Sanat, insanlığın var olduğu günden beri var olan bir olgudur. Mağara resimlerinden günümüzün modern sanat eserlerine kadar, sanat her zaman insanın kendini ifade etme ve dünyayı anlamlandırma aracı olmuştur.

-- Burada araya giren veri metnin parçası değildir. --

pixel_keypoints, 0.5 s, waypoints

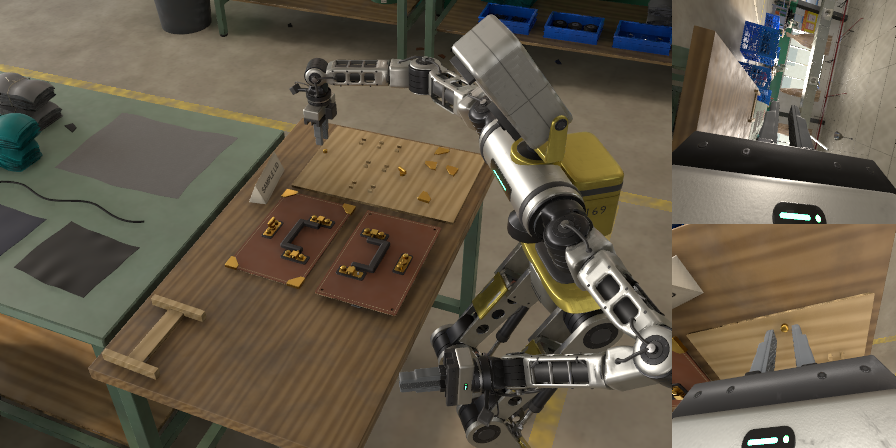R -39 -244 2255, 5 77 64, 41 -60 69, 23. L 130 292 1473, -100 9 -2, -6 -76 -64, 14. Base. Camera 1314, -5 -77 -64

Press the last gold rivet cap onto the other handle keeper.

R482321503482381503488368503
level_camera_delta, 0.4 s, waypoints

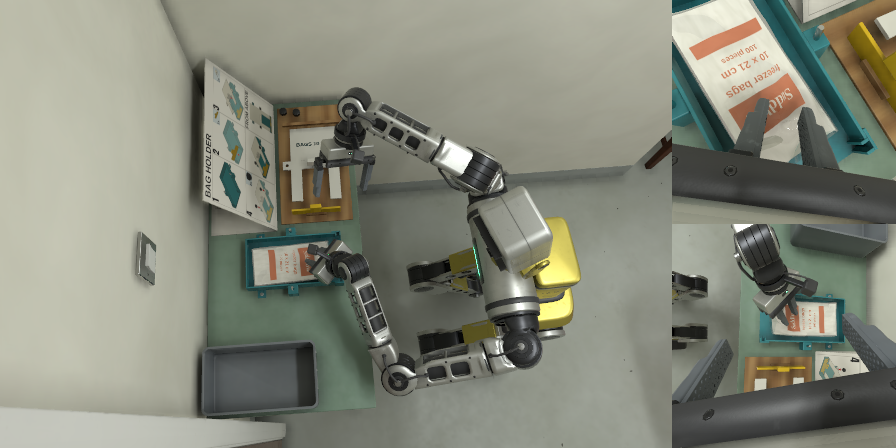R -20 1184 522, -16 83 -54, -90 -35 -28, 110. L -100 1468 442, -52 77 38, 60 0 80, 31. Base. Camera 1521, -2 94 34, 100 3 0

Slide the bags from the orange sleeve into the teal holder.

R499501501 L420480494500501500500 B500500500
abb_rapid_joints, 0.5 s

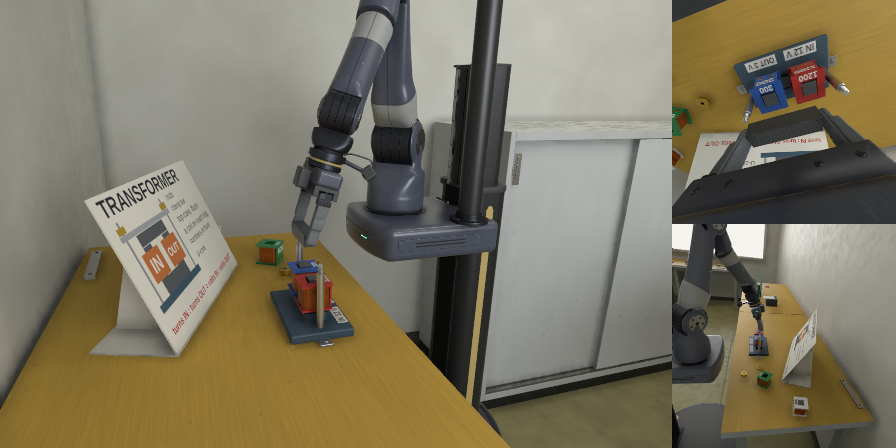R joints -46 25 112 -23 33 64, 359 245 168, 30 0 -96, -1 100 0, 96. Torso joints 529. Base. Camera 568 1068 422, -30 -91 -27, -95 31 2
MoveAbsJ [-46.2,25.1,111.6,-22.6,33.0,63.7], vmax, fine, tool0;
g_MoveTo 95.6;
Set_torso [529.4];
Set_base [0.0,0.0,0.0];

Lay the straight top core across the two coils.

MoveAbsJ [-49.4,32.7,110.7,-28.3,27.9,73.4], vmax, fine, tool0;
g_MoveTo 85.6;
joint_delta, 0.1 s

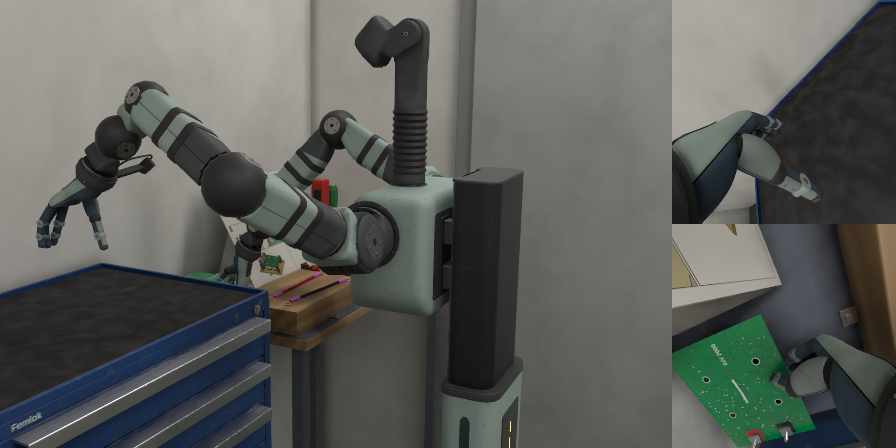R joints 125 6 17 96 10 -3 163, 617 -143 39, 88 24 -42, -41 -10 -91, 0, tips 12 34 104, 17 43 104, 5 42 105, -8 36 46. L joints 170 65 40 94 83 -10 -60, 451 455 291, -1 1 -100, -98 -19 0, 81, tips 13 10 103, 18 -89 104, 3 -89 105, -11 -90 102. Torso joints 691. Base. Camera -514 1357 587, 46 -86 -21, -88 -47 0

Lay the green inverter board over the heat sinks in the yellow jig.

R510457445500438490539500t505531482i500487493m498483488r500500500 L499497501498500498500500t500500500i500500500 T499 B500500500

Türkiye'nin sanatla tanışma tarihi de insanlığın sanat tarihi kadar eskidir. Anadolu topraklarında yapılan arkeolojik kazılarda, Paleolitik ve Neolitik dönemlere ait mağara resimleri ve figürinler bulunmuştur. Bu eserler, Anadolu'da insanlığın ilk sanat eserlerinin üretildiğini göstermektedir.
Anadolu'da sanatın gelişimi, Hitit, Asur, Pers, Makedon, Roma ve Bizans gibi birçok uygarlığın etkisiyle şekillenmiştir. Her uygarlık kendi sanat anlayışını ve estetik değerlerini Anadolu'ya taşımış ve bu da bölgenin sanatının zenginleşmesine katkıda bulunmuştur.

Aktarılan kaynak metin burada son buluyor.